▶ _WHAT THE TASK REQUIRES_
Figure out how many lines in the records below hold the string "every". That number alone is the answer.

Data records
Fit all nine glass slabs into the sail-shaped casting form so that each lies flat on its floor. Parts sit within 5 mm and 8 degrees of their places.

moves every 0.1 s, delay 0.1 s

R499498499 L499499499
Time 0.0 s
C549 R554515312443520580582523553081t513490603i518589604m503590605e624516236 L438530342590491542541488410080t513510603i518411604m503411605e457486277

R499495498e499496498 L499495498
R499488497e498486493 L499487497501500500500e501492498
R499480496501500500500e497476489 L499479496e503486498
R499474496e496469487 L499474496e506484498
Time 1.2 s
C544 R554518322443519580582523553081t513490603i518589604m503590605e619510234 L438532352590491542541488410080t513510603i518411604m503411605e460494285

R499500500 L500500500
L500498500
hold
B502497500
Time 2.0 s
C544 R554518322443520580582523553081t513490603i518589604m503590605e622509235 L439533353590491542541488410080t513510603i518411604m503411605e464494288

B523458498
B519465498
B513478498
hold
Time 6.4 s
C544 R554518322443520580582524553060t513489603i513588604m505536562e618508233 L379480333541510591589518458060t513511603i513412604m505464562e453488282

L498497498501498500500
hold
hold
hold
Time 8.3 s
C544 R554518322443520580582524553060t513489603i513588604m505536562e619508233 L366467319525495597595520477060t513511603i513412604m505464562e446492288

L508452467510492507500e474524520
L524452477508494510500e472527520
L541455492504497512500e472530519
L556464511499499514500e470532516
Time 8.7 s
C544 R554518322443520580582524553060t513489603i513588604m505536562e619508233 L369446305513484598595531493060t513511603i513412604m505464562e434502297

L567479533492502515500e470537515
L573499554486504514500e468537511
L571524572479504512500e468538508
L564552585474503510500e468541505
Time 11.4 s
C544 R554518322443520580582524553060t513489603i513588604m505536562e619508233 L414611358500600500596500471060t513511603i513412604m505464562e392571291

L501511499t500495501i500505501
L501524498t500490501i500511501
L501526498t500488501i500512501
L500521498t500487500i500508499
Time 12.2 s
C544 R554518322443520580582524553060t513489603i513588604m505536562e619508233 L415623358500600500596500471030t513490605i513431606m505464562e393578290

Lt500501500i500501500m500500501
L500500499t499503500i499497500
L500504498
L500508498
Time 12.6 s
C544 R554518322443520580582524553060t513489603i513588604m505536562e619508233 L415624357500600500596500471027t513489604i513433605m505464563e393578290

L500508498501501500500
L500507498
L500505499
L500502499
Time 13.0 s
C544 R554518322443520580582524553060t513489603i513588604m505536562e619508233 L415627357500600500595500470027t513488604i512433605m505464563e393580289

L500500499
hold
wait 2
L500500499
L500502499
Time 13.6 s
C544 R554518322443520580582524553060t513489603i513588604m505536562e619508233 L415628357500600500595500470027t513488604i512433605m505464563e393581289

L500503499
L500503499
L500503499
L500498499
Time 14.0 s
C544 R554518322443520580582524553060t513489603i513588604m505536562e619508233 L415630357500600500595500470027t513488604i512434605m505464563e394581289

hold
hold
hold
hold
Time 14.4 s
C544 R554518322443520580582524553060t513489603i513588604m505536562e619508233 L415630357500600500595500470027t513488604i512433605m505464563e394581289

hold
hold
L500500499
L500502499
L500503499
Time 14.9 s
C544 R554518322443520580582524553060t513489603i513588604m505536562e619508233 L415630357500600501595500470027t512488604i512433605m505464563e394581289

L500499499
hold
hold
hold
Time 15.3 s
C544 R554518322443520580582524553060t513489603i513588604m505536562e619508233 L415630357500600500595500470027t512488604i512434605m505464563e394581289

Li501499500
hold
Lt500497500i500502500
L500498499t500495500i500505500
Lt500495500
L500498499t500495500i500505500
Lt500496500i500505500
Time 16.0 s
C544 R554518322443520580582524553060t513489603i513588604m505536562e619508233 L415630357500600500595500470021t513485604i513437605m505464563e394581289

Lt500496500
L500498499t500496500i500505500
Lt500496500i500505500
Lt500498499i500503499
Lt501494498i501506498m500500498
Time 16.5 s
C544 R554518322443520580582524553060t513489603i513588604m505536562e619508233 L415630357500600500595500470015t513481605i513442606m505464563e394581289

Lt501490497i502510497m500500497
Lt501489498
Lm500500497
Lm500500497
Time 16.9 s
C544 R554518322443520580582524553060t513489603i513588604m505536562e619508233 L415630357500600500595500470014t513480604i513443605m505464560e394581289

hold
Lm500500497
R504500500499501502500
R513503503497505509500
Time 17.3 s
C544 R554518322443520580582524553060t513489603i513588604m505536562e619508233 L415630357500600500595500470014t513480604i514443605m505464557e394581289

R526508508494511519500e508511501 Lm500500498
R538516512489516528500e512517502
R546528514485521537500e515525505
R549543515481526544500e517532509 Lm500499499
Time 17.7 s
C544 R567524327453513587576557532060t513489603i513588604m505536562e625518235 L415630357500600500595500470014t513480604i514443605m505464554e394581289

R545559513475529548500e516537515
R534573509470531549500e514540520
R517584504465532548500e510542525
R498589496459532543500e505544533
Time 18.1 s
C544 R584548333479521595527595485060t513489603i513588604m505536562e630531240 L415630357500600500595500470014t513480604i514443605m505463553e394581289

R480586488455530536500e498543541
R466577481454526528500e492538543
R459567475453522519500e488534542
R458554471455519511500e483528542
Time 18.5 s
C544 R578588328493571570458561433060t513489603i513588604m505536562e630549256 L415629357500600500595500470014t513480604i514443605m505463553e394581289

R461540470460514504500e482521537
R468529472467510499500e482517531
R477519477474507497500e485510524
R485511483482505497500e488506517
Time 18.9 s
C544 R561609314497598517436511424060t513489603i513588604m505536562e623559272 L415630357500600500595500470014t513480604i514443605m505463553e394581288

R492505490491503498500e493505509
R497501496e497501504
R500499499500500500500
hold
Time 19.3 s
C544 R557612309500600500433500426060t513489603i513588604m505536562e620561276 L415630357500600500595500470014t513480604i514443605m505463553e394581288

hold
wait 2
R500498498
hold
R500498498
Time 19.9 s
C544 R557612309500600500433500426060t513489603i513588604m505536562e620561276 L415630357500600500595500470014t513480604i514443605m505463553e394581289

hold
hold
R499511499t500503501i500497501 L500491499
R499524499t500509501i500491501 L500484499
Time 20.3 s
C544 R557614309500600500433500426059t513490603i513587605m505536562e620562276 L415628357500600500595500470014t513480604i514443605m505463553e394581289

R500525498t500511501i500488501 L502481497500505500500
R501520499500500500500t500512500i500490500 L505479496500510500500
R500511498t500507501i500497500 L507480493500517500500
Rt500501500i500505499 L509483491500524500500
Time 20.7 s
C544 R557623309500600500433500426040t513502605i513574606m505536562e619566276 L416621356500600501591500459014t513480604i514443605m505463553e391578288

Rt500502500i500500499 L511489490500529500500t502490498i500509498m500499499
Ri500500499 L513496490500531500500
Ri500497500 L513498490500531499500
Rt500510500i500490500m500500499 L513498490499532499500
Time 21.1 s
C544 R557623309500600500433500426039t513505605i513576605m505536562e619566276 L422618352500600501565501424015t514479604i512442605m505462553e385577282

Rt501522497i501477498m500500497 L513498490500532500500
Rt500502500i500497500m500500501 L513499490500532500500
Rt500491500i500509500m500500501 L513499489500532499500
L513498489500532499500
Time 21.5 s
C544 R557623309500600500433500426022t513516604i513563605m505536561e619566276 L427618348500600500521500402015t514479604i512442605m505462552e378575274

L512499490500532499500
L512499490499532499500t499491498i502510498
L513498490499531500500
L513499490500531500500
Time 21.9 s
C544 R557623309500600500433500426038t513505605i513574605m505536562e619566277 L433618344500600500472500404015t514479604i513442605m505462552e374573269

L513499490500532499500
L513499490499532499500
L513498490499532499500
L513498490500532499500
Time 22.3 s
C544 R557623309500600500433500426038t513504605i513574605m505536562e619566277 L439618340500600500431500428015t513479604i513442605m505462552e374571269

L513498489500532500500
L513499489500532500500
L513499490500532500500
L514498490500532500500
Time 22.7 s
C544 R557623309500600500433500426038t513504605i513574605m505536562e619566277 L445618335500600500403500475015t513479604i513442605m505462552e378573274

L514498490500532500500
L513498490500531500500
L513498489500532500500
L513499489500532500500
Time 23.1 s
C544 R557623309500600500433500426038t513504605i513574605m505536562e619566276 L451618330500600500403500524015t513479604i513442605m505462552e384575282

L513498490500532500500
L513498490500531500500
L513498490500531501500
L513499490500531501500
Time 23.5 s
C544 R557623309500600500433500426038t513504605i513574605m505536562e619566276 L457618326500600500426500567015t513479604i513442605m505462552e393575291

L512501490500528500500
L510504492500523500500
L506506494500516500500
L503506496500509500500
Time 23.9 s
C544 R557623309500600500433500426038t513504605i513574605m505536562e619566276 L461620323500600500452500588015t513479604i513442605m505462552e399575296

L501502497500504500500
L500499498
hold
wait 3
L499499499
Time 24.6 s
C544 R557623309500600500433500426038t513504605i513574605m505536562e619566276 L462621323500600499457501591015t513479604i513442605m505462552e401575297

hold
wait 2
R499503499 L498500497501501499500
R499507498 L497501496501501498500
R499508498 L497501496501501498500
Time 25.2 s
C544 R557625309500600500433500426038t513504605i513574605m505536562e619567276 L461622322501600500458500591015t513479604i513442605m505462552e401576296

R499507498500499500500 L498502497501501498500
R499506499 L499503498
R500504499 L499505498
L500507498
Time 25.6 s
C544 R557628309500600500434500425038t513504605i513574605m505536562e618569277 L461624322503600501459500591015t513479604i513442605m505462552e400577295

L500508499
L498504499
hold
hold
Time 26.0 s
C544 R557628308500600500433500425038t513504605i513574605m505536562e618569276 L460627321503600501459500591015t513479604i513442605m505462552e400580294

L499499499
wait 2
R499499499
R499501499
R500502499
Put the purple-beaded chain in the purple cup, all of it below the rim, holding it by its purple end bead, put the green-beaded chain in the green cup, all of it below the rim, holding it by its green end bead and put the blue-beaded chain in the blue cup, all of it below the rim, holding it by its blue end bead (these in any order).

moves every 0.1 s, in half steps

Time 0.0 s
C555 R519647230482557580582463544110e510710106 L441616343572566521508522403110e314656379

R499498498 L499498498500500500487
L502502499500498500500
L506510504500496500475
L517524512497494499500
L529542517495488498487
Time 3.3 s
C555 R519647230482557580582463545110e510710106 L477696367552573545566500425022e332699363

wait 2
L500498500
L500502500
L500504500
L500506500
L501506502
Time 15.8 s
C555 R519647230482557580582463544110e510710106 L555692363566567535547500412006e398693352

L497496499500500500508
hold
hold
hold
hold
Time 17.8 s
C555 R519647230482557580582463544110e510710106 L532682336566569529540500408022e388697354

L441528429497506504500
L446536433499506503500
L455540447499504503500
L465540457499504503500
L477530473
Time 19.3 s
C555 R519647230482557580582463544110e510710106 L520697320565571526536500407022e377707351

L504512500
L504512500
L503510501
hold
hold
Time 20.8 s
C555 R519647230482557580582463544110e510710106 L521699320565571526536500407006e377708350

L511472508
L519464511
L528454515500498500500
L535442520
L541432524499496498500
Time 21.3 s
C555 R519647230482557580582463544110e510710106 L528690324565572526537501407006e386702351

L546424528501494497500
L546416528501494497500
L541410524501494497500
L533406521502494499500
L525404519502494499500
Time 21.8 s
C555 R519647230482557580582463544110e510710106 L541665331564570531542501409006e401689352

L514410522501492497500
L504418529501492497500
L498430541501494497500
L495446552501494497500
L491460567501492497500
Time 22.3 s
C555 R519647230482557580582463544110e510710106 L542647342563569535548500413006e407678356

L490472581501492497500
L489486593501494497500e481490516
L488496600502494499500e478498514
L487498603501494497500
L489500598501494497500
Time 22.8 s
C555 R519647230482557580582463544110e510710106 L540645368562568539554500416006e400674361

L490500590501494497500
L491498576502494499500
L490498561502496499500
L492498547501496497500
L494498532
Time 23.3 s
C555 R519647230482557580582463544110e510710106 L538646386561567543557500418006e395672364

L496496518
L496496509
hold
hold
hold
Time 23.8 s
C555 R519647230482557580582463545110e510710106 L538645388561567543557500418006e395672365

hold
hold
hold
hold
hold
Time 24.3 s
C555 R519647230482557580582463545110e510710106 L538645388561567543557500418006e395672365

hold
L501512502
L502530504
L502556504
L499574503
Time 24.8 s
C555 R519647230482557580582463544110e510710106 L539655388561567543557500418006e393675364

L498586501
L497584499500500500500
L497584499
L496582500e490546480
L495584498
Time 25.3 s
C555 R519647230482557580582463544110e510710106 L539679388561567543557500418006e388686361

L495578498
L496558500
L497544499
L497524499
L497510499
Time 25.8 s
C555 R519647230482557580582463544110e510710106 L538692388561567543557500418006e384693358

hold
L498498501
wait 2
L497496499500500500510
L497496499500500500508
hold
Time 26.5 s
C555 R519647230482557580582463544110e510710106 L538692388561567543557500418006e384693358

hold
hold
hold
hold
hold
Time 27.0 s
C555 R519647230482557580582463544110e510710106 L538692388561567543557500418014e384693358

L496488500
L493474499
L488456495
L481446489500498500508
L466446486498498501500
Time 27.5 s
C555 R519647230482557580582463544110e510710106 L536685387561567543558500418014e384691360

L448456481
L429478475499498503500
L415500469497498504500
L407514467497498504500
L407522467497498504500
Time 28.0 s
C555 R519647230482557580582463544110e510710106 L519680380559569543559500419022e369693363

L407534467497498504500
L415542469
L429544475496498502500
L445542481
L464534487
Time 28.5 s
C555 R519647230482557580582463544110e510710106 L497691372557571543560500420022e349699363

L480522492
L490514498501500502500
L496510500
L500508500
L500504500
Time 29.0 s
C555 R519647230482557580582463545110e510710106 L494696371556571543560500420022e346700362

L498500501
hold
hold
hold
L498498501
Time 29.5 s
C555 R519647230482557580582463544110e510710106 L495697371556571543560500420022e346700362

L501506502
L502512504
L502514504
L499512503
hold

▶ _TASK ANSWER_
2